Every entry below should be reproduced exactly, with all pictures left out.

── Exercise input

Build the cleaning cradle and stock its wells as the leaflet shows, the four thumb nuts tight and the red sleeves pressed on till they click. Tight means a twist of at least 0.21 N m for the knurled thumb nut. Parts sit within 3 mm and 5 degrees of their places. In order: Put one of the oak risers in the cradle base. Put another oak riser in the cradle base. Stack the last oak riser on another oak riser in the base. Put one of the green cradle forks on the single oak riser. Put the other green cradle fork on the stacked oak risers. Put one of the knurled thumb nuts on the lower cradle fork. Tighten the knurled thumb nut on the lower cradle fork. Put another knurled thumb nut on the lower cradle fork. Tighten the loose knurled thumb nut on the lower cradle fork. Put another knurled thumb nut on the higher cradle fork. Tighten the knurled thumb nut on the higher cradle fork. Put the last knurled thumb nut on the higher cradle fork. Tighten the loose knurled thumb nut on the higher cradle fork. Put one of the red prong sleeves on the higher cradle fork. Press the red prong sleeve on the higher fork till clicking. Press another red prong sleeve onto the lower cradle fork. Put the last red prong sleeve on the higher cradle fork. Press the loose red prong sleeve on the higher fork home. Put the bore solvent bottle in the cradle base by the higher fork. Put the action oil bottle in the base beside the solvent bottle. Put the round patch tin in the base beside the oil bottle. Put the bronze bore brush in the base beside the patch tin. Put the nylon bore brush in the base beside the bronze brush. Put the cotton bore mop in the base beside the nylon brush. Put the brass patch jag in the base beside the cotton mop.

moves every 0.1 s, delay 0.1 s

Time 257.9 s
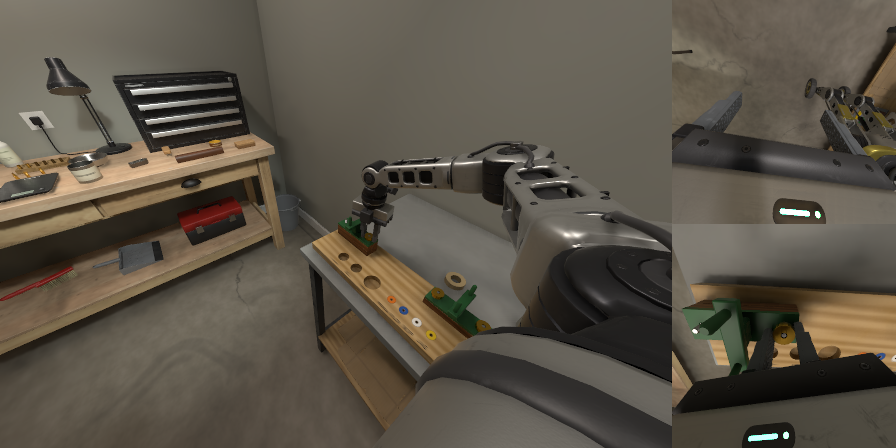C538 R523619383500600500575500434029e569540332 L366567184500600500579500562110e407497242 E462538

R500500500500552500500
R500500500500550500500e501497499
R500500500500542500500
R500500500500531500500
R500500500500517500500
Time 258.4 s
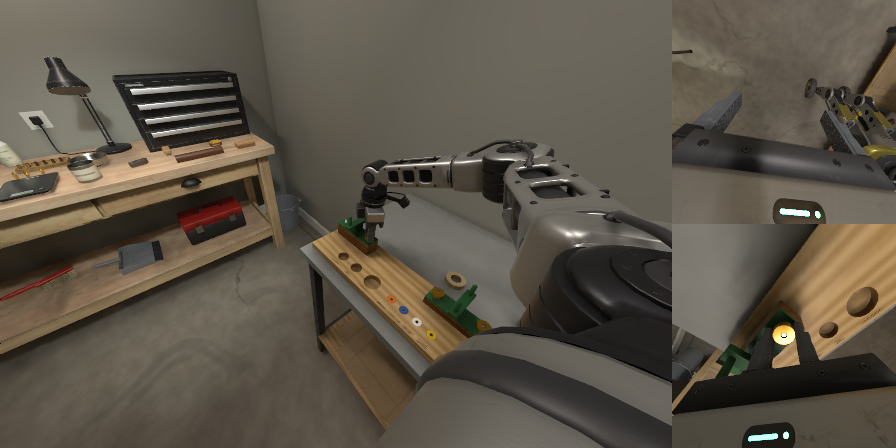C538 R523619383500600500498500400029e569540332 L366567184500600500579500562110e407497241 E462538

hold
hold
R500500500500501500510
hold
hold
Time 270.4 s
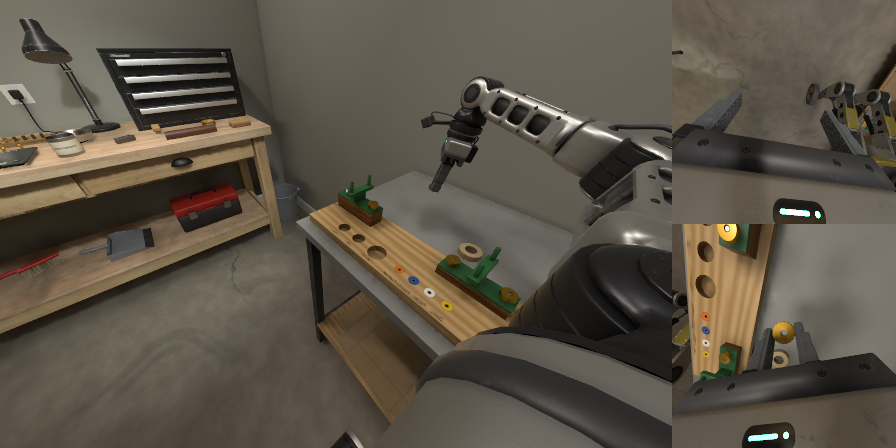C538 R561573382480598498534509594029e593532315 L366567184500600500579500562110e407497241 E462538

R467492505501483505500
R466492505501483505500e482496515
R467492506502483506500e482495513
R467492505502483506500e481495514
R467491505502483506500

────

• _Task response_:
Build the cleaning cradle and stock its wells as the leaflet shows, the four thumb nuts tight and the red sleeves pressed on till they click. Tight means a twist of at least 0.21 N m for the knurled thumb nut. Parts sit within 3 mm and 5 degrees of their places. In order: Put one of the oak risers in the cradle base. Put another oak riser in the cradle base. Stack the last oak riser on another oak riser in the base. Put one of the green cradle forks on the single oak riser. Put the other green cradle fork on the stacked oak risers. Put one of the knurled thumb nuts on the lower cradle fork. Tighten the knurled thumb nut on the lower cradle fork. Put another knurled thumb nut on the lower cradle fork. Tighten the loose knurled thumb nut on the lower cradle fork. Put another knurled thumb nut on the higher cradle fork. Tighten the knurled thumb nut on the higher cradle fork. Put the last knurled thumb nut on the higher cradle fork. Tighten the loose knurled thumb nut on the higher cradle fork. Put one of the red prong sleeves on the higher cradle fork. Press the red prong sleeve on the higher fork till clicking. Press another red prong sleeve onto the lower cradle fork. Put the last red prong sleeve on the higher cradle fork. Press the loose red prong sleeve on the higher fork home. Put the bore solvent bottle in the cradle base by the higher fork. Put the action oil bottle in the base beside the solvent bottle. Put the round patch tin in the base beside the oil bottle. Put the bronze bore brush in the base beside the patch tin. Put the nylon bore brush in the base beside the bronze brush. Put the cotton bore mop in the base beside the nylon brush. Put the brass patch jag in the base beside the cotton mop.

moves every 0.1 s, delay 0.1 s

Time 257.9 s
C538 R523619383500600500575500434029e569540332 L366567184500600500579500562110e407497242 E462538

R500500500500552500500
R500500500500550500500e501497499
R500500500500542500500
R500500500500531500500
R500500500500517500500
Time 258.4 s
C538 R523619383500600500498500400029e569540332 L366567184500600500579500562110e407497241 E462538

hold
hold
R500500500500501500510
hold
hold
Time 270.4 s
C538 R561573382480598498534509594029e593532315 L366567184500600500579500562110e407497241 E462538

R467492505501483505500
R466492505501483505500e482496515
R467492506502483506500e482495513
R467492505502483506500e481495514
R467491505502483506500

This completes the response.